Will IFAs be ready in time for the RDR? Do they even want to be? I ask these questions after reading a fascinating article by Martin Bamford in Money Marketing, in which he asks whether thousands of IFAs will run out of time to meet the January 2013 deadline.
He warns that IFAs are in danger of not making it because they are unprepared for the work involved. He points out the FSA has started giving accredited status to professional bodies, allowing them to provide statements of professional standing to financial advisers.
This supposedly gives consumers the reassurance they need that their adviser subscribes to a code of ethics, is properly qualified and has kept their knowledge up to date, by means of agreed annual CPD activities.
Unfortunately, things are not so easy, Martin suggests: “I can envisage a scenario where lots of advisers leave their applications until the last minute, which could cause problems when they discover their gap-filling is not up to scratch.”
An even more worrying scenario could unfold in terms of how IFAs prepare to implement key aspects of the RDR in so far as pricing is concerned. The reality is That things will be a lot harder than advisers imagine.
There are two problems with this approach. The first is that while adviser-charging linked to the implementation of a product purchase decision by a client may seem relatively similar to the current practice of commission payment for the same service, in practice, it is not.
Consumers will expect far greater transparency and while they might have been reasonably happy until now to allow an adviser to charge for his or her services by means of commission, they are unlikely to do so in the future.
Given the above, IFAs need to work out a sensible business strategy that is properly road-tested to iron out any last-minute wrinkles, so there are no nasty surprises in just over a year’s time.
Martin argues: “It takes time to create, test and refine a compelling proposition. This is not something that can happen overnight. It is probably not something that can happen in the space of a few months.”
Essentially, the central proposition of his argument is that IFAs need to buck their ideas up if they want to be ready for 2013.
But what if they don’t, or could hardly care less? What if a sizeable proportion genuinely believe they can just blag their clients?
Increasingly, I suspect that to be the strategy of many advisers.
Some IFAs may hope they have a window of at least 12 months, possibly even a couple of years, before the penny drops with consumers about some of the key aspects of the RDR.
If that is the case, this group of advisers will be thinking, why bother, when there is plenty of time left before any harsh realities have to be confronted?
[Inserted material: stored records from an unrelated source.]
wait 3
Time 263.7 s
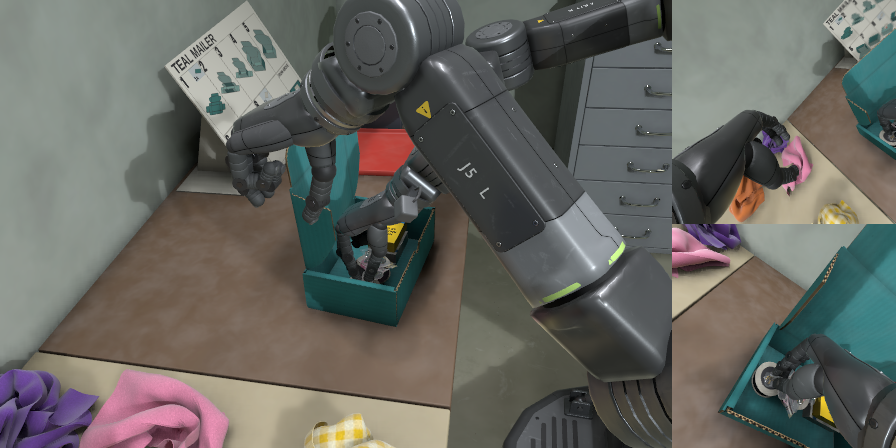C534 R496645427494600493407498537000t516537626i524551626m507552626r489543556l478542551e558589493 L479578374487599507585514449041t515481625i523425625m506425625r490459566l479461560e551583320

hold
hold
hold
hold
Some of those realities may never need to be confronted at all.
After all, if you are one of the group of late 50-somethings, you may not bother sticking around long enough for your client bank to desert you – and that’s assuming they were likely to in the first place. Under such a scenario, all they need is a couple of years more, give or take, making money off their clients and they are home and dry.
I suspect they may have a point – a hang-on-by-your-fingertips strategy is just as potentially viable as Martin’s one.
My gut feeling is it will take a lot longer than he assumes before consumers genuinely take on board some of the key arguments about what the RDR means to them. Unless, of course, both the FSA and the consumer press do not let up from day one of the new regime.
Which is why, if I were the regulator, I would be willing to spend many millions of pounds informing the public about the RDR, what its potential effect and advantages could be and the kind of questions that clients need to think about asking their advisers.
If I were a journalist on a national paper, I would be telling my readers in immense detail about the changes and demanding that IFAs come clean about the way they charge and what kind of service they will offer their clients in future for the money they receive.
In that respect, the battle after 2012 will be between boring people to death and overkill against inertia and the status quo.
I would love to think that even though some advisers will slip through the cracks and bamboozle their clients for years, the majority will not be able to get away with it.
My worry is I might be wrong and that even after 2013 life for many IFAs will be a case of business as usual.
IFAs like Martin, who believe in better ways of delivering advice, need to club together to make sure it does not.